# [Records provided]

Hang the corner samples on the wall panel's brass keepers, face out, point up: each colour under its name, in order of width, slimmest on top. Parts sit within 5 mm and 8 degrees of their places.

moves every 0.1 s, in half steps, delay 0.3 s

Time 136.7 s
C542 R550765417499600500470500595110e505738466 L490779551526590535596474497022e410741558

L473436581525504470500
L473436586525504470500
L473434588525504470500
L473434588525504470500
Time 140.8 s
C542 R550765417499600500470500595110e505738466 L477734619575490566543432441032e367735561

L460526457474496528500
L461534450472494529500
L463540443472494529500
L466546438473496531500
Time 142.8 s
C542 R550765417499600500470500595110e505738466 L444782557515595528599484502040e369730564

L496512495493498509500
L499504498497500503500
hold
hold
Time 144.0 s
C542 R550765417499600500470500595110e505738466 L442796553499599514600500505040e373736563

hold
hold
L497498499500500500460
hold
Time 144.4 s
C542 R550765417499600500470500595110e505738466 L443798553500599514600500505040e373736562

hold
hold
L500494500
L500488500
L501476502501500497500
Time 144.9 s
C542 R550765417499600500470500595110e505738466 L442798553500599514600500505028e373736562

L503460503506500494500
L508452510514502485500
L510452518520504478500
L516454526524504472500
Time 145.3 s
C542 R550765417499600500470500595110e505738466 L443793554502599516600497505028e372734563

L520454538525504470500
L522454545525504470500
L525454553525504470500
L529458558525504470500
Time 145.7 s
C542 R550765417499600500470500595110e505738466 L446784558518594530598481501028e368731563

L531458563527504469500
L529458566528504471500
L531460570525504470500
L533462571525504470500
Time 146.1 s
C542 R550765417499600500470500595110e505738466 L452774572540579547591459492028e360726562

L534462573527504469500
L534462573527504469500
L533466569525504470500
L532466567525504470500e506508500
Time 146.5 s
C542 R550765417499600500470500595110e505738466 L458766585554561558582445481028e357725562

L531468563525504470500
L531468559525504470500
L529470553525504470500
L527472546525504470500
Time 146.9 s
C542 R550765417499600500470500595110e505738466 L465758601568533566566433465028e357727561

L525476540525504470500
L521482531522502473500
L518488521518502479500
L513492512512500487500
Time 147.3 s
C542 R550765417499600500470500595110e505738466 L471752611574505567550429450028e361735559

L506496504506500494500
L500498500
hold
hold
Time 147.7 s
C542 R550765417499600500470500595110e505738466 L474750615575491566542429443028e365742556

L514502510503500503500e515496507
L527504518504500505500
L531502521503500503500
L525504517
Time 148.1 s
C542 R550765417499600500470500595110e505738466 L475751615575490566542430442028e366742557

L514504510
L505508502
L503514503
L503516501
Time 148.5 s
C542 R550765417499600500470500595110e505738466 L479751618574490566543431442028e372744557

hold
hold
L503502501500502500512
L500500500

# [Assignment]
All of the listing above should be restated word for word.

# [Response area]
Hang the corner samples on the wall panel's brass keepers, face out, point up: each colour under its name, in order of width, slimmest on top. Parts sit within 5 mm and 8 degrees of their places.

moves every 0.1 s, in half steps, delay 0.3 s

Time 136.7 s
C542 R550765417499600500470500595110e505738466 L490779551526590535596474497022e410741558

L473436581525504470500
L473436586525504470500
L473434588525504470500
L473434588525504470500
Time 140.8 s
C542 R550765417499600500470500595110e505738466 L477734619575490566543432441032e367735561

L460526457474496528500
L461534450472494529500
L463540443472494529500
L466546438473496531500
Time 142.8 s
C542 R550765417499600500470500595110e505738466 L444782557515595528599484502040e369730564

L496512495493498509500
L499504498497500503500
hold
hold
Time 144.0 s
C542 R550765417499600500470500595110e505738466 L442796553499599514600500505040e373736563

hold
hold
L497498499500500500460
hold
Time 144.4 s
C542 R550765417499600500470500595110e505738466 L443798553500599514600500505040e373736562

hold
hold
L500494500
L500488500
L501476502501500497500
Time 144.9 s
C542 R550765417499600500470500595110e505738466 L442798553500599514600500505028e373736562

L503460503506500494500
L508452510514502485500
L510452518520504478500
L516454526524504472500
Time 145.3 s
C542 R550765417499600500470500595110e505738466 L443793554502599516600497505028e372734563

L520454538525504470500
L522454545525504470500
L525454553525504470500
L529458558525504470500
Time 145.7 s
C542 R550765417499600500470500595110e505738466 L446784558518594530598481501028e368731563

L531458563527504469500
L529458566528504471500
L531460570525504470500
L533462571525504470500
Time 146.1 s
C542 R550765417499600500470500595110e505738466 L452774572540579547591459492028e360726562

L534462573527504469500
L534462573527504469500
L533466569525504470500
L532466567525504470500e506508500
Time 146.5 s
C542 R550765417499600500470500595110e505738466 L458766585554561558582445481028e357725562

L531468563525504470500
L531468559525504470500
L529470553525504470500
L527472546525504470500
Time 146.9 s
C542 R550765417499600500470500595110e505738466 L465758601568533566566433465028e357727561

L525476540525504470500
L521482531522502473500
L518488521518502479500
L513492512512500487500
Time 147.3 s
C542 R550765417499600500470500595110e505738466 L471752611574505567550429450028e361735559

L506496504506500494500
L500498500
hold
hold
Time 147.7 s
C542 R550765417499600500470500595110e505738466 L474750615575491566542429443028e365742556

L514502510503500503500e515496507
L527504518504500505500
L531502521503500503500
L525504517
Time 148.1 s
C542 R550765417499600500470500595110e505738466 L475751615575490566542430442028e366742557

L514504510
L505508502
L503514503
L503516501
Time 148.5 s
C542 R550765417499600500470500595110e505738466 L479751618574490566543431442028e372744557

hold
hold
L503502501500502500512
L500500500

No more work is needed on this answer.